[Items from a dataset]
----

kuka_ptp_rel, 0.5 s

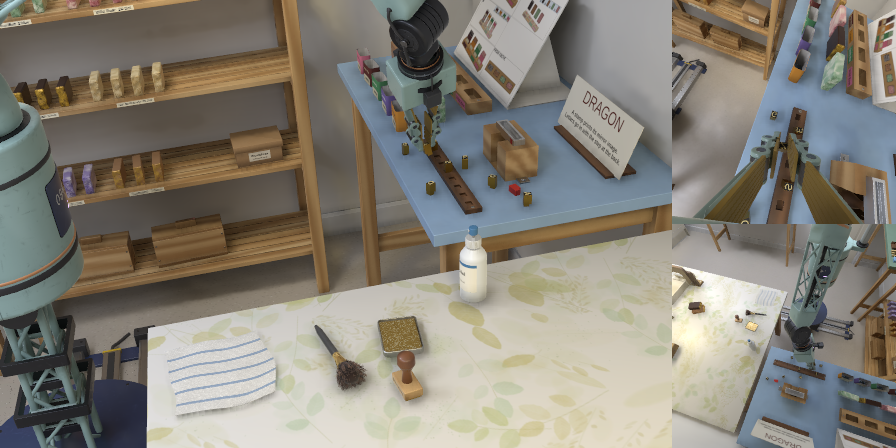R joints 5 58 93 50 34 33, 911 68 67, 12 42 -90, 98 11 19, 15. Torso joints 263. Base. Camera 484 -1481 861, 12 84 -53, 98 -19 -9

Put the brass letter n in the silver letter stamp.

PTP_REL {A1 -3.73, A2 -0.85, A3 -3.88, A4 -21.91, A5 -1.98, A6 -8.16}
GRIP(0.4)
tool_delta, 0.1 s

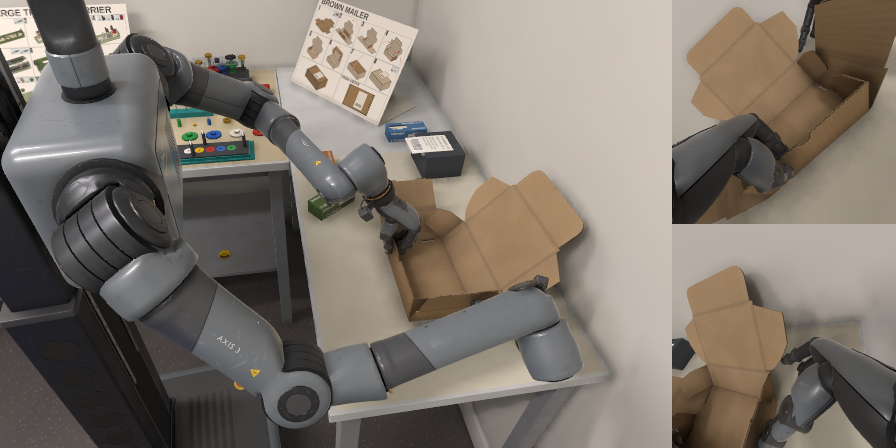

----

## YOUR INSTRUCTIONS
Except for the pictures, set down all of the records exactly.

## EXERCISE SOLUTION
kuka_ptp_rel, 0.5 s

R joints 5 58 93 50 34 33, 911 68 67, 12 42 -90, 98 11 19, 15. Torso joints 263. Base. Camera 484 -1481 861, 12 84 -53, 98 -19 -9

Put the brass letter n in the silver letter stamp.

PTP_REL {A1 -3.73, A2 -0.85, A3 -3.88, A4 -21.91, A5 -1.98, A6 -8.16}
GRIP(0.4)
tool_delta, 0.1 s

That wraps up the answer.